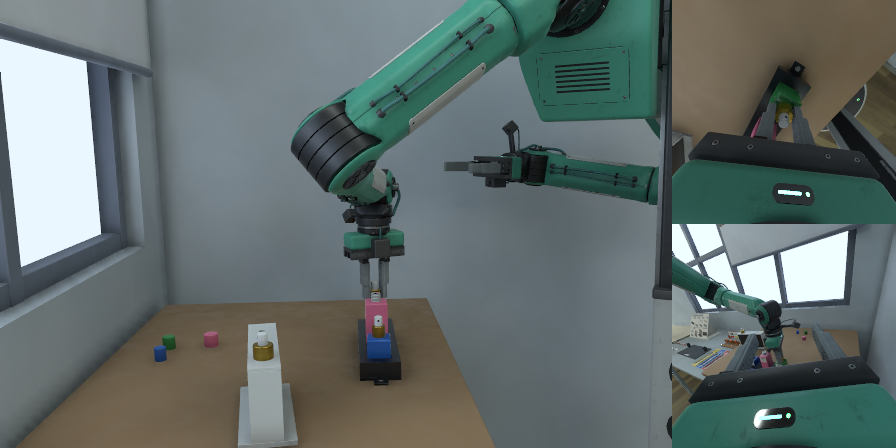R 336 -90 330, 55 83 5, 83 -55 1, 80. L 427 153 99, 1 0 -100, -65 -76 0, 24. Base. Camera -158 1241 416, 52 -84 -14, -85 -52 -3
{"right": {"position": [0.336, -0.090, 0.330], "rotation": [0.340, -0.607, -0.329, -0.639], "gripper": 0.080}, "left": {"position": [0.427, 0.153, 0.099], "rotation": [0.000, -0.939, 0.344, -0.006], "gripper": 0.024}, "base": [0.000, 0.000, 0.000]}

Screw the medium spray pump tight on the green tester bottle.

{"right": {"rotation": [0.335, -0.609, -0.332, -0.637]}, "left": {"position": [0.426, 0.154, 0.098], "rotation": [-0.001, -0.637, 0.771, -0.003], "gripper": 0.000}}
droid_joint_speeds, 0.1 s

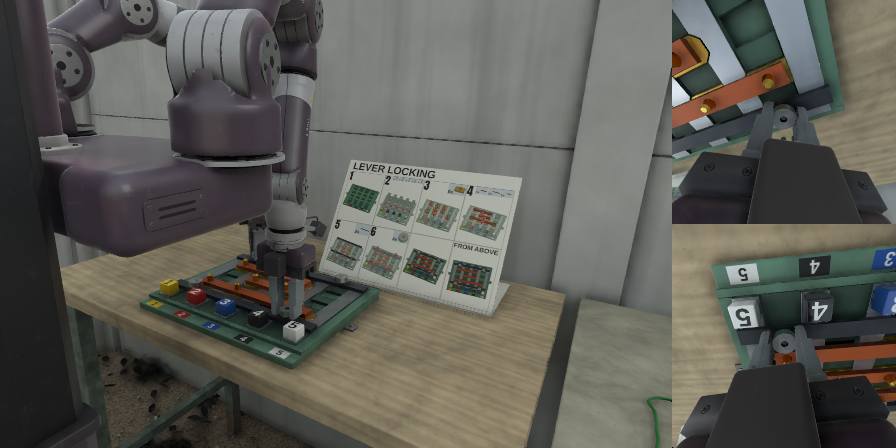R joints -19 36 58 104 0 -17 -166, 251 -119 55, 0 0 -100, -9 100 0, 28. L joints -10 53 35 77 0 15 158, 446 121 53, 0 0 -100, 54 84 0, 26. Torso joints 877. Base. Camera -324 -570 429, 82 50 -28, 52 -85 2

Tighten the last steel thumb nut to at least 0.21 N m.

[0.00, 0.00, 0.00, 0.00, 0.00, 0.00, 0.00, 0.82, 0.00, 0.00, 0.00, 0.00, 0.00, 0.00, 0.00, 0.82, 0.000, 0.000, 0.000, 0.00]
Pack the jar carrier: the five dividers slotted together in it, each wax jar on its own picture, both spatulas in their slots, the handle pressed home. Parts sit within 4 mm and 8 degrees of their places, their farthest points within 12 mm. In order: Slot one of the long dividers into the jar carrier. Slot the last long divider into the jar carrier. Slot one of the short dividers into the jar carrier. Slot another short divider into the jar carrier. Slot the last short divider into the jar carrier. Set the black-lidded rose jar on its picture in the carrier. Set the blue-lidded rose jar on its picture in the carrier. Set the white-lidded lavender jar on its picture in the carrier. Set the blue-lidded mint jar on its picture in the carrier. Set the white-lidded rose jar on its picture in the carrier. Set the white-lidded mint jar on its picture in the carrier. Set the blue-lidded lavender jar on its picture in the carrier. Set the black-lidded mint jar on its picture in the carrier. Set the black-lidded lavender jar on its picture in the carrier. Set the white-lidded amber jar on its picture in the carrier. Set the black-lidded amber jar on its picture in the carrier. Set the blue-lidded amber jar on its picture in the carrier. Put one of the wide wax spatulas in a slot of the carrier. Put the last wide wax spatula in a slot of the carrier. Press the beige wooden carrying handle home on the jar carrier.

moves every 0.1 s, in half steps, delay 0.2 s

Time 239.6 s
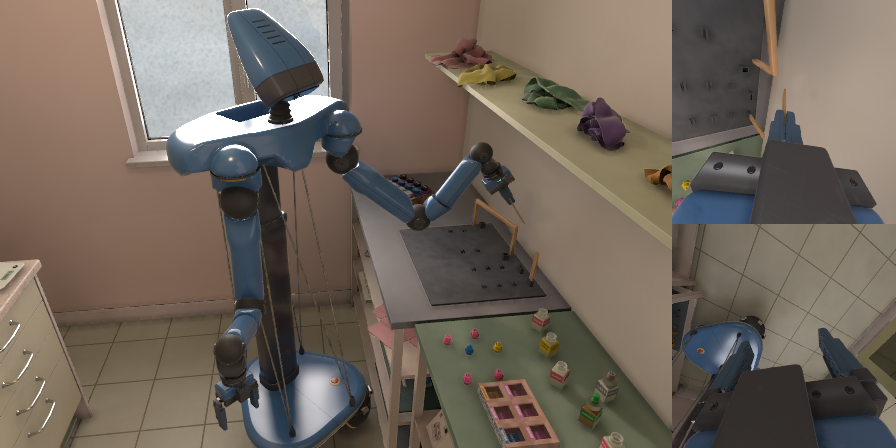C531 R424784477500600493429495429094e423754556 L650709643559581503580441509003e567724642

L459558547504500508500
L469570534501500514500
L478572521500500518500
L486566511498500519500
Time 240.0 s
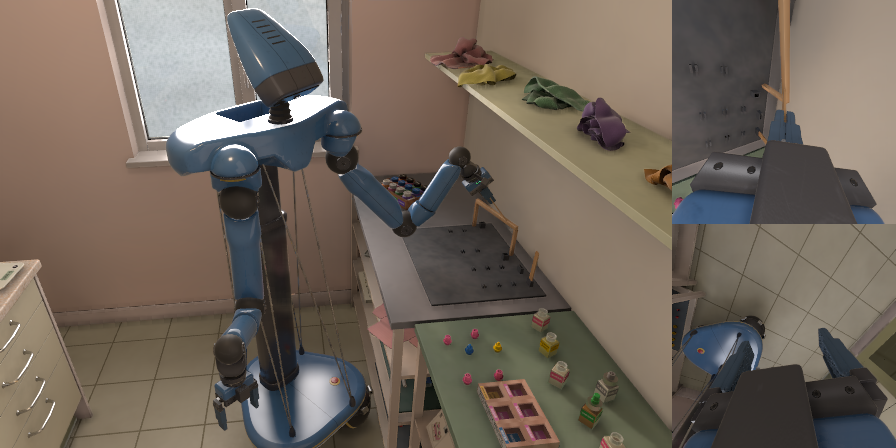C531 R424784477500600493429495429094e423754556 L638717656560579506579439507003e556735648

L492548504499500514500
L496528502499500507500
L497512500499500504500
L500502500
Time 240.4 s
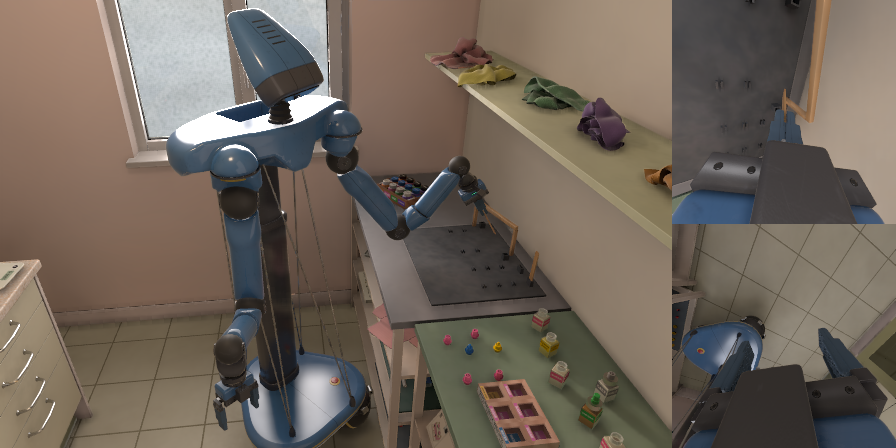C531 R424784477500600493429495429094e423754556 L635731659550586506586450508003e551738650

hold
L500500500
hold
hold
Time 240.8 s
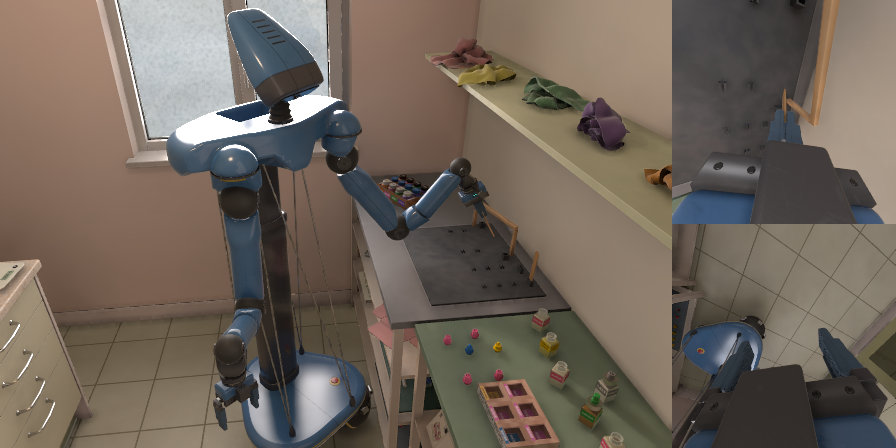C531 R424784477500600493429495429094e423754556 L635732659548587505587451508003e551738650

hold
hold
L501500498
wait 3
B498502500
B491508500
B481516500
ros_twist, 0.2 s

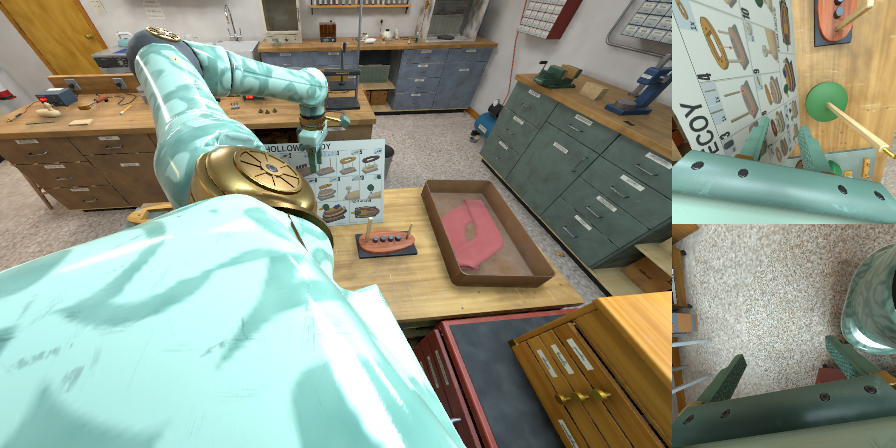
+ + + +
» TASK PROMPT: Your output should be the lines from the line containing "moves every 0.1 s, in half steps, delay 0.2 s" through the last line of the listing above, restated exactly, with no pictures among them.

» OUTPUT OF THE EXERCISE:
moves every 0.1 s, in half steps, delay 0.2 s

Time 239.6 s
C531 R424784477500600493429495429094e423754556 L650709643559581503580441509003e567724642

L459558547504500508500
L469570534501500514500
L478572521500500518500
L486566511498500519500
Time 240.0 s
C531 R424784477500600493429495429094e423754556 L638717656560579506579439507003e556735648

L492548504499500514500
L496528502499500507500
L497512500499500504500
L500502500
Time 240.4 s
C531 R424784477500600493429495429094e423754556 L635731659550586506586450508003e551738650

hold
L500500500
hold
hold
Time 240.8 s
C531 R424784477500600493429495429094e423754556 L635732659548587505587451508003e551738650

hold
hold
L501500498
wait 3
B498502500
B491508500
B481516500
ros_twist, 0.2 s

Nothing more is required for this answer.